Q: Why did Wells Fargo’s incentive program motivate greater than 5,000 employees to open fraudulent accounts?
Mark Zokle: Wells Fargo then-CEO John Stumph set unrealistic goals for his lowest paid employees barely making enough base salary to feed their families. In this case, employees were pressured to open eight new accounts each day – and those who fell short were forced to work on their days off. Stumph was informed of the problem more than a decade ago, when he first took office. His failure to proactively adjust company policies directly led to his downfall.
Q: In your opinion, should a company offer performance incentives to employees?
Mark Zokle: Absolutely, providing the program is structured in a way that does not punish those who are unable to meet goals. I feel like an incentive should be a reward that encourages positive behavior, not something that instills fear in people already struggling to make ends meet.
Q: Is money the best motivator?
Mark Zokle: Surprisingly, not always. Different employees respond to rewards in different ways. Some strive for public recognition; others for a more prominent position.
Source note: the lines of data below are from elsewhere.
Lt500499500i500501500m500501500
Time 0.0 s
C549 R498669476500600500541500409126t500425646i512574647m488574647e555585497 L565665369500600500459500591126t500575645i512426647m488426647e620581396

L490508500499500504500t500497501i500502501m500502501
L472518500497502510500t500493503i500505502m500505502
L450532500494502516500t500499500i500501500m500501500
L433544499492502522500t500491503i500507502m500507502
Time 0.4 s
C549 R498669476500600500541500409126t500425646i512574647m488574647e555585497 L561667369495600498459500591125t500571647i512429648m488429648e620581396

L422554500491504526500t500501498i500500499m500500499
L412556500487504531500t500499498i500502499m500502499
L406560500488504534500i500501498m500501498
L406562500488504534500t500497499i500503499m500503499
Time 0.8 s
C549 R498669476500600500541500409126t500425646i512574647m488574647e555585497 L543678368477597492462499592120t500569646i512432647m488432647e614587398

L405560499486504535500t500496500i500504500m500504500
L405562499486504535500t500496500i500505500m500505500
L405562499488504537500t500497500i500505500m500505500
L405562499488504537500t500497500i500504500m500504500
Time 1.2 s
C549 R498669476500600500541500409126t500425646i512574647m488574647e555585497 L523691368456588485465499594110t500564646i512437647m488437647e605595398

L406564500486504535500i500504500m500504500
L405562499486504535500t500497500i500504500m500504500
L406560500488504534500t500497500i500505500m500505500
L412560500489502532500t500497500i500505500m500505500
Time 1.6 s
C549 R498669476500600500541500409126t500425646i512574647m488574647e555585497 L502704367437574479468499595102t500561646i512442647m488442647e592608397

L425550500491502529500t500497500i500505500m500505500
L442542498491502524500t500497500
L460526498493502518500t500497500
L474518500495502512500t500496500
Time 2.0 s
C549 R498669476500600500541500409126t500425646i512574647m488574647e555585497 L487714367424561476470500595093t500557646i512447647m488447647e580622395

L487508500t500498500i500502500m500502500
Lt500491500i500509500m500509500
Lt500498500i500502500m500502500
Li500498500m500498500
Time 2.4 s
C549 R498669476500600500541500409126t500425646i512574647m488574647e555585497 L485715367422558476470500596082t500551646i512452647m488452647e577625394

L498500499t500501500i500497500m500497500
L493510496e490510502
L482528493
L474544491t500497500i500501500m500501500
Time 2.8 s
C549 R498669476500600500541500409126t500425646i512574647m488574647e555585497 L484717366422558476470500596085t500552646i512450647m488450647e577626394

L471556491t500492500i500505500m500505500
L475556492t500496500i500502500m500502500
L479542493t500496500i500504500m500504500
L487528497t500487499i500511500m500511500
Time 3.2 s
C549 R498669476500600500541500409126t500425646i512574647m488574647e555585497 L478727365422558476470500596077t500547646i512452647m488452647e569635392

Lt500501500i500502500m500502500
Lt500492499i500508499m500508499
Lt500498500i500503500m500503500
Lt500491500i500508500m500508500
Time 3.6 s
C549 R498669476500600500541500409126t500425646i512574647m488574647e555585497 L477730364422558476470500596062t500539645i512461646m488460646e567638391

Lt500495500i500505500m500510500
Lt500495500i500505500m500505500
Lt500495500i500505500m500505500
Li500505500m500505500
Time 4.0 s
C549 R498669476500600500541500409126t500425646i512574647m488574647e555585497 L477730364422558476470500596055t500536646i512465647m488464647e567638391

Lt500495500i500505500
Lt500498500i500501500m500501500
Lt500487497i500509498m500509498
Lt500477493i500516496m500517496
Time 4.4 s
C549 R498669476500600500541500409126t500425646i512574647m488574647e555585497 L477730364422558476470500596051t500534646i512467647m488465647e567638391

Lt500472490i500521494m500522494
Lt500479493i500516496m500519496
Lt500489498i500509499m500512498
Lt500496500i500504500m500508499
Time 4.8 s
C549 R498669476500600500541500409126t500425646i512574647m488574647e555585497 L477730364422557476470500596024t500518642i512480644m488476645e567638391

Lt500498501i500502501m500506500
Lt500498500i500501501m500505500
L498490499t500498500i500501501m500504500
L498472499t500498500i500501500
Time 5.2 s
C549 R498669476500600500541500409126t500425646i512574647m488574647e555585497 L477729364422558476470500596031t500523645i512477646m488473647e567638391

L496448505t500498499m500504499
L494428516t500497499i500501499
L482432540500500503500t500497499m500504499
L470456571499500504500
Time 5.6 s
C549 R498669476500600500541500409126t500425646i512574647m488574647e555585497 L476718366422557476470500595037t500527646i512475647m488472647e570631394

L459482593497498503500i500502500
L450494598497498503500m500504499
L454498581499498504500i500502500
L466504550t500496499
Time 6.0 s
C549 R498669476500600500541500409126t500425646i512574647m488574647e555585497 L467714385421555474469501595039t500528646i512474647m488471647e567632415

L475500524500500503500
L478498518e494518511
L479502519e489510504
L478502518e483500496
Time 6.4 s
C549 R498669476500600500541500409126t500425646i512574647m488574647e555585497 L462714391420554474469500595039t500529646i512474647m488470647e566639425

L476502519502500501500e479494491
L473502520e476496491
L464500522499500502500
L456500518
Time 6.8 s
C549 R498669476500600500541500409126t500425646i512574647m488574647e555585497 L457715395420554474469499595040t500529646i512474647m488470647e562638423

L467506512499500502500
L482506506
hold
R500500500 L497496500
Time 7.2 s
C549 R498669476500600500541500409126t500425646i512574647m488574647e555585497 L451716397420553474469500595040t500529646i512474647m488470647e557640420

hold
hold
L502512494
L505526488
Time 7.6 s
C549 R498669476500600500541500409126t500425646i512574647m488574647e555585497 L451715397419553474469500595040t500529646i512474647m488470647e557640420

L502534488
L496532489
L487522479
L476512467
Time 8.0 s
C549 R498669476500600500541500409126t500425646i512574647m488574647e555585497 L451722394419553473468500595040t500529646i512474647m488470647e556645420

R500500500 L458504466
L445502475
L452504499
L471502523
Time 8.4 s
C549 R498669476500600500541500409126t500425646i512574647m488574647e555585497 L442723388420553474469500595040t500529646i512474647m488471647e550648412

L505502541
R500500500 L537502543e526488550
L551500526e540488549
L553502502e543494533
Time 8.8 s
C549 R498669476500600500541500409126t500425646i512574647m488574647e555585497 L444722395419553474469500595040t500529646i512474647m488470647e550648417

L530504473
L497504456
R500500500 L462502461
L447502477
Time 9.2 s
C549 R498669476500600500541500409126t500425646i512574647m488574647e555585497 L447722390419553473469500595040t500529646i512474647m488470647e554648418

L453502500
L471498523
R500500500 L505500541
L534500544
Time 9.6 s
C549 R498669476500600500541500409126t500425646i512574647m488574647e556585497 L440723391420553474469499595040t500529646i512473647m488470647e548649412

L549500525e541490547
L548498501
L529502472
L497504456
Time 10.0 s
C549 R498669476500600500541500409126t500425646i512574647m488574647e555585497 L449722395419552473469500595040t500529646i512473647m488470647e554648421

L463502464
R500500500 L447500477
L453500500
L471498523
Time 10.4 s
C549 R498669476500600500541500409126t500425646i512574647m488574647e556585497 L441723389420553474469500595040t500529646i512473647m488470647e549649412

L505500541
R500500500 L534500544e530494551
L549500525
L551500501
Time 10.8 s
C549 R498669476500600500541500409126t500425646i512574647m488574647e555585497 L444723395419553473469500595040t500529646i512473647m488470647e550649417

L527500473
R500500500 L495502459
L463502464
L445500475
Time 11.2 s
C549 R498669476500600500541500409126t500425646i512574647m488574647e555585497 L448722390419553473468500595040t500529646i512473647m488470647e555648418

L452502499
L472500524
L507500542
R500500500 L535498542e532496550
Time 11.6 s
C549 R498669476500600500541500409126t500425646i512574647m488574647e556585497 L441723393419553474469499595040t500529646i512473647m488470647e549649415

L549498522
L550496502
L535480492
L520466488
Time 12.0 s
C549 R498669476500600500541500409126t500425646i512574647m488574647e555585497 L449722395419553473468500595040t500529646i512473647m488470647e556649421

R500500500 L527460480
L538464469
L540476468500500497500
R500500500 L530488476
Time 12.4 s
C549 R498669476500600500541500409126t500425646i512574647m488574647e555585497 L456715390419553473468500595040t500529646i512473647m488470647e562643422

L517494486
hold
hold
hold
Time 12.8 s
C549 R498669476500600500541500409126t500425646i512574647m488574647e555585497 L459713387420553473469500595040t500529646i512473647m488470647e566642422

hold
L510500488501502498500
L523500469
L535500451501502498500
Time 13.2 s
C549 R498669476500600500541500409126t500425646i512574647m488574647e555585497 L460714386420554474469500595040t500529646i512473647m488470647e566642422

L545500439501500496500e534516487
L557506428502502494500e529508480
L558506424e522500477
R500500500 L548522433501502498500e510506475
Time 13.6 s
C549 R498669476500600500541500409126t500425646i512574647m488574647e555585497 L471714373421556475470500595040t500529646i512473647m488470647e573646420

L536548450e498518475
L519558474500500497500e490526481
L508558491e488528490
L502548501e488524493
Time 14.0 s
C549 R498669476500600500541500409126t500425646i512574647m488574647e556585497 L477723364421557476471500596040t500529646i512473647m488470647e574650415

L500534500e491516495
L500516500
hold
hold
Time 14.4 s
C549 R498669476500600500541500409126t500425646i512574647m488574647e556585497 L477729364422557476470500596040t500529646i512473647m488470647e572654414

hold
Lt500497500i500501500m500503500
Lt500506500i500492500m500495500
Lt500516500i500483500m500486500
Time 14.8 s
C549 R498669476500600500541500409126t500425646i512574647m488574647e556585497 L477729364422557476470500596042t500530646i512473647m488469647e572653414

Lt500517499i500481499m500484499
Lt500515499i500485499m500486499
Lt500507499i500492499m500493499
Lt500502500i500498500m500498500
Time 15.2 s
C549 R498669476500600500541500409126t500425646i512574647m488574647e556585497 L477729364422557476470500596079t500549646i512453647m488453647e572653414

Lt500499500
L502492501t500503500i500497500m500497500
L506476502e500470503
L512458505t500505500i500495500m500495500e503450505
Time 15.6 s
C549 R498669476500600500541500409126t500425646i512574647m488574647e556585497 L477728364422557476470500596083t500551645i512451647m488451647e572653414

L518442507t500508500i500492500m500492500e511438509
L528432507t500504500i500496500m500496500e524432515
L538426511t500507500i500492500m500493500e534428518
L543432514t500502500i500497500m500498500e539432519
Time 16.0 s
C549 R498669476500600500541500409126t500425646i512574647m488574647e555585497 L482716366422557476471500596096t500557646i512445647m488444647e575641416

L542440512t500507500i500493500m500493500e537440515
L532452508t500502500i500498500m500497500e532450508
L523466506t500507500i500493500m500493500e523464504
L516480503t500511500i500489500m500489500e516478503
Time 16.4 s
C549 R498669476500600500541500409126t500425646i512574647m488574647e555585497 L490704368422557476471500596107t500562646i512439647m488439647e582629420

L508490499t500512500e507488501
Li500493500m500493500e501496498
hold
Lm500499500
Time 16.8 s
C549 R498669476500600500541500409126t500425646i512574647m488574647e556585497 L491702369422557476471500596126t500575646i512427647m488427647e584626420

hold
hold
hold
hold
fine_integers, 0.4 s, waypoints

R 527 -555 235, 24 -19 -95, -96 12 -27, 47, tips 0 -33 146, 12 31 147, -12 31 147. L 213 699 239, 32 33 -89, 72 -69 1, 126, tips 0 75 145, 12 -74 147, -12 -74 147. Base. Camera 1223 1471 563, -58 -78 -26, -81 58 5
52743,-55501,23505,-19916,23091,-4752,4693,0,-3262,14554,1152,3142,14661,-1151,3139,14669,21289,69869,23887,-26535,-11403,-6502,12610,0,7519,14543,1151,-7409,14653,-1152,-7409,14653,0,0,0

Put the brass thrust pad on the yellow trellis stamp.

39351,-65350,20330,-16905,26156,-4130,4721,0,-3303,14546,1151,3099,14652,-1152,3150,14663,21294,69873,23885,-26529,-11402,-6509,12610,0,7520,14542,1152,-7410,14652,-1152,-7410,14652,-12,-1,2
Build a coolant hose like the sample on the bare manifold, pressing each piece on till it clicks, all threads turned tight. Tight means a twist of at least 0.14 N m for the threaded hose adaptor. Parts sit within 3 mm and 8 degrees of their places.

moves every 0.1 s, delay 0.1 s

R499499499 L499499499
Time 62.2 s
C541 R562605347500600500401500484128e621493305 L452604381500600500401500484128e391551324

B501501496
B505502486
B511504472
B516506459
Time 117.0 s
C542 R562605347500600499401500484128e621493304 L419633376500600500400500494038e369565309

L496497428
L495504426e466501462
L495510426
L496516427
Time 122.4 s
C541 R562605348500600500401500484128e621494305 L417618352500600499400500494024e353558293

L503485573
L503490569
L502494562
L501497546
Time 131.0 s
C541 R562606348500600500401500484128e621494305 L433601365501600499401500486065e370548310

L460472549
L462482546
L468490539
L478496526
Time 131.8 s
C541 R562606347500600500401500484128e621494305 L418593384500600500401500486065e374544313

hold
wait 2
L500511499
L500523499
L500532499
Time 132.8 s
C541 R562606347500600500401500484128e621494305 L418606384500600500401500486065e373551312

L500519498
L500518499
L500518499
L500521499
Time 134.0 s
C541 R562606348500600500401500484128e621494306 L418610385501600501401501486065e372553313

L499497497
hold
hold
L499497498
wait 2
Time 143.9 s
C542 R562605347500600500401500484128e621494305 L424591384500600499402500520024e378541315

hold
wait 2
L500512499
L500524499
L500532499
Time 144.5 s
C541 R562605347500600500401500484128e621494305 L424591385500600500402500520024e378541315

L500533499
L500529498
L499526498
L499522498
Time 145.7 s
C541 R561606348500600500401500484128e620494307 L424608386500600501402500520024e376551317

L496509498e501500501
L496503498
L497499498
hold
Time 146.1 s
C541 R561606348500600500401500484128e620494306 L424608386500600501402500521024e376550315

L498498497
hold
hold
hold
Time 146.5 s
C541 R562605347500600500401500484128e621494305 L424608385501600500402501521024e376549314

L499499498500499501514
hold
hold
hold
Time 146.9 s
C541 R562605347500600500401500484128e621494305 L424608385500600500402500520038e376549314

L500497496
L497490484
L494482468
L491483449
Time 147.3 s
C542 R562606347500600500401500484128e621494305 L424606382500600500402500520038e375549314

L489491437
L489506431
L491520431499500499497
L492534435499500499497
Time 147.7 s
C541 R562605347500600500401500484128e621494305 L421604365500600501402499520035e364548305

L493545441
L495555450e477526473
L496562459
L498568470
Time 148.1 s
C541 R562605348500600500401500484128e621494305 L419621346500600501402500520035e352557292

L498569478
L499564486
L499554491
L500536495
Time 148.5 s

Money tends to be less of a motivator as salaries climb, however, a competitive wage is vital before any incentive program is really effective.
Q: How do a company’s values play a part in the behavior of its employees?
Mark Zokle: When a company clearly defines its goals and values, and really puts them in the core of its daily operations, it shines through in its employees. However, in my opinion, policies that rarely see follow-through leave employees apathetic toward their workplace…and their customers.